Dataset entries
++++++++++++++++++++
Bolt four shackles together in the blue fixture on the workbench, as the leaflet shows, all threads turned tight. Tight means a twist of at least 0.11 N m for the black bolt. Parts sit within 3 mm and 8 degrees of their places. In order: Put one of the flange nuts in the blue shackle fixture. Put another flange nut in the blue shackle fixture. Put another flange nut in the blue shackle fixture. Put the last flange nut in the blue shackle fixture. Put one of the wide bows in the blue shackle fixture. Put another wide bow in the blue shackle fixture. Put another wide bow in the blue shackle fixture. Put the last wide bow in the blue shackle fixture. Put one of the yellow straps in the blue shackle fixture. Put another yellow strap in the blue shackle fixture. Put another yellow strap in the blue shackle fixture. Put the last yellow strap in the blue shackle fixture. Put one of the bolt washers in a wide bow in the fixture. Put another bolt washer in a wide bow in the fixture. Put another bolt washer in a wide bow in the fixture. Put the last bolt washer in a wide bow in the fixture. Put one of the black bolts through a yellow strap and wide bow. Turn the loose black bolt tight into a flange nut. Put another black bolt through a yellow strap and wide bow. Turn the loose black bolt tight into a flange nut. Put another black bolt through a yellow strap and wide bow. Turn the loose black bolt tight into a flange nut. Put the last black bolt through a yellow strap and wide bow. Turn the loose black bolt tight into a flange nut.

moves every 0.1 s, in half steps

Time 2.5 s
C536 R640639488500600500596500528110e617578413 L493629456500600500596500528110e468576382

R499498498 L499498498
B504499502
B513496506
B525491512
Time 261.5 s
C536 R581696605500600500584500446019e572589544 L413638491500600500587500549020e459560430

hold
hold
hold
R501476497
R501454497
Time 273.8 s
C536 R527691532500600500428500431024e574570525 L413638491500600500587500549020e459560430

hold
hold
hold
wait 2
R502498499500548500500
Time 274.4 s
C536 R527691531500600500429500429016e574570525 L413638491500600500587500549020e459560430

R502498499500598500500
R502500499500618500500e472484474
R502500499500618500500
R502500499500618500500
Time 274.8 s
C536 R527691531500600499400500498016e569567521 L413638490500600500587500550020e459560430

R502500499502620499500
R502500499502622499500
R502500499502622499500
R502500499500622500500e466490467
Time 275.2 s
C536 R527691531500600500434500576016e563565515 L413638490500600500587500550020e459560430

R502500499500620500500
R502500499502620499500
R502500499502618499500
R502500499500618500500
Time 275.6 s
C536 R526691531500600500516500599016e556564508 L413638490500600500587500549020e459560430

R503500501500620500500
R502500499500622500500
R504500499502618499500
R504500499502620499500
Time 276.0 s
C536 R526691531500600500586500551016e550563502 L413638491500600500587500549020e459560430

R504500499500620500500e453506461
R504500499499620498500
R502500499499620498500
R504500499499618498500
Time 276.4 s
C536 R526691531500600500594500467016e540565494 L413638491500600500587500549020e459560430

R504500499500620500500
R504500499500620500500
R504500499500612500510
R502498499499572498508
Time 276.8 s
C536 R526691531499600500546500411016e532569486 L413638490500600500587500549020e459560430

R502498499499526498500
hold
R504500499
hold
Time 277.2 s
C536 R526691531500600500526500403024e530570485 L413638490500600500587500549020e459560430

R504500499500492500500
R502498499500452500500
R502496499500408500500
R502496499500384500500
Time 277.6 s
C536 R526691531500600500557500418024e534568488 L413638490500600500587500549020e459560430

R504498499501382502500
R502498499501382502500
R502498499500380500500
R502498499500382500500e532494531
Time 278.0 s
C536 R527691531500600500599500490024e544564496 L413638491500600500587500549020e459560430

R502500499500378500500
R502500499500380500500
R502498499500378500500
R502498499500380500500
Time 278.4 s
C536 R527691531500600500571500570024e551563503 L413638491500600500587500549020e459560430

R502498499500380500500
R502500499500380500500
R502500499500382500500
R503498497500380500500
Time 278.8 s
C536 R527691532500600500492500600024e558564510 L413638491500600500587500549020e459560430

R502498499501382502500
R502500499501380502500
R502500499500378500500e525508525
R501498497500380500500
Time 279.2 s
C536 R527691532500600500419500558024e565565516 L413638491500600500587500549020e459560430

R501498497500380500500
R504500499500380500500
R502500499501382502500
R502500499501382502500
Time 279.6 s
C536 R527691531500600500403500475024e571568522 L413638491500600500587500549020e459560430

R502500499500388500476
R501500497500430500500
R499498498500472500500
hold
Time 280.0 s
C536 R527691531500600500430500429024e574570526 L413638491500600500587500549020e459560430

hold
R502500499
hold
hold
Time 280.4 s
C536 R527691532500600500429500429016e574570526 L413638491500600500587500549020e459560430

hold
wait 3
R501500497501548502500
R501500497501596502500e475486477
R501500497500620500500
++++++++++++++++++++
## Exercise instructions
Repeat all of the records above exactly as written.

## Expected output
Bolt four shackles together in the blue fixture on the workbench, as the leaflet shows, all threads turned tight. Tight means a twist of at least 0.11 N m for the black bolt. Parts sit within 3 mm and 8 degrees of their places. In order: Put one of the flange nuts in the blue shackle fixture. Put another flange nut in the blue shackle fixture. Put another flange nut in the blue shackle fixture. Put the last flange nut in the blue shackle fixture. Put one of the wide bows in the blue shackle fixture. Put another wide bow in the blue shackle fixture. Put another wide bow in the blue shackle fixture. Put the last wide bow in the blue shackle fixture. Put one of the yellow straps in the blue shackle fixture. Put another yellow strap in the blue shackle fixture. Put another yellow strap in the blue shackle fixture. Put the last yellow strap in the blue shackle fixture. Put one of the bolt washers in a wide bow in the fixture. Put another bolt washer in a wide bow in the fixture. Put another bolt washer in a wide bow in the fixture. Put the last bolt washer in a wide bow in the fixture. Put one of the black bolts through a yellow strap and wide bow. Turn the loose black bolt tight into a flange nut. Put another black bolt through a yellow strap and wide bow. Turn the loose black bolt tight into a flange nut. Put another black bolt through a yellow strap and wide bow. Turn the loose black bolt tight into a flange nut. Put the last black bolt through a yellow strap and wide bow. Turn the loose black bolt tight into a flange nut.

moves every 0.1 s, in half steps

Time 2.5 s
C536 R640639488500600500596500528110e617578413 L493629456500600500596500528110e468576382

R499498498 L499498498
B504499502
B513496506
B525491512
Time 261.5 s
C536 R581696605500600500584500446019e572589544 L413638491500600500587500549020e459560430

hold
hold
hold
R501476497
R501454497
Time 273.8 s
C536 R527691532500600500428500431024e574570525 L413638491500600500587500549020e459560430

hold
hold
hold
wait 2
R502498499500548500500
Time 274.4 s
C536 R527691531500600500429500429016e574570525 L413638491500600500587500549020e459560430

R502498499500598500500
R502500499500618500500e472484474
R502500499500618500500
R502500499500618500500
Time 274.8 s
C536 R527691531500600499400500498016e569567521 L413638490500600500587500550020e459560430

R502500499502620499500
R502500499502622499500
R502500499502622499500
R502500499500622500500e466490467
Time 275.2 s
C536 R527691531500600500434500576016e563565515 L413638490500600500587500550020e459560430

R502500499500620500500
R502500499502620499500
R502500499502618499500
R502500499500618500500
Time 275.6 s
C536 R526691531500600500516500599016e556564508 L413638490500600500587500549020e459560430

R503500501500620500500
R502500499500622500500
R504500499502618499500
R504500499502620499500
Time 276.0 s
C536 R526691531500600500586500551016e550563502 L413638491500600500587500549020e459560430

R504500499500620500500e453506461
R504500499499620498500
R502500499499620498500
R504500499499618498500
Time 276.4 s
C536 R526691531500600500594500467016e540565494 L413638491500600500587500549020e459560430

R504500499500620500500
R504500499500620500500
R504500499500612500510
R502498499499572498508
Time 276.8 s
C536 R526691531499600500546500411016e532569486 L413638490500600500587500549020e459560430

R502498499499526498500
hold
R504500499
hold
Time 277.2 s
C536 R526691531500600500526500403024e530570485 L413638490500600500587500549020e459560430

R504500499500492500500
R502498499500452500500
R502496499500408500500
R502496499500384500500
Time 277.6 s
C536 R526691531500600500557500418024e534568488 L413638490500600500587500549020e459560430

R504498499501382502500
R502498499501382502500
R502498499500380500500
R502498499500382500500e532494531
Time 278.0 s
C536 R527691531500600500599500490024e544564496 L413638491500600500587500549020e459560430

R502500499500378500500
R502500499500380500500
R502498499500378500500
R502498499500380500500
Time 278.4 s
C536 R527691531500600500571500570024e551563503 L413638491500600500587500549020e459560430

R502498499500380500500
R502500499500380500500
R502500499500382500500
R503498497500380500500
Time 278.8 s
C536 R527691532500600500492500600024e558564510 L413638491500600500587500549020e459560430

R502498499501382502500
R502500499501380502500
R502500499500378500500e525508525
R501498497500380500500
Time 279.2 s
C536 R527691532500600500419500558024e565565516 L413638491500600500587500549020e459560430

R501498497500380500500
R504500499500380500500
R502500499501382502500
R502500499501382502500
Time 279.6 s
C536 R527691531500600500403500475024e571568522 L413638491500600500587500549020e459560430

R502500499500388500476
R501500497500430500500
R499498498500472500500
hold
Time 280.0 s
C536 R527691531500600500430500429024e574570526 L413638491500600500587500549020e459560430

hold
R502500499
hold
hold
Time 280.4 s
C536 R527691532500600500429500429016e574570526 L413638491500600500587500549020e459560430

hold
wait 3
R501500497501548502500
R501500497501596502500e475486477
R501500497500620500500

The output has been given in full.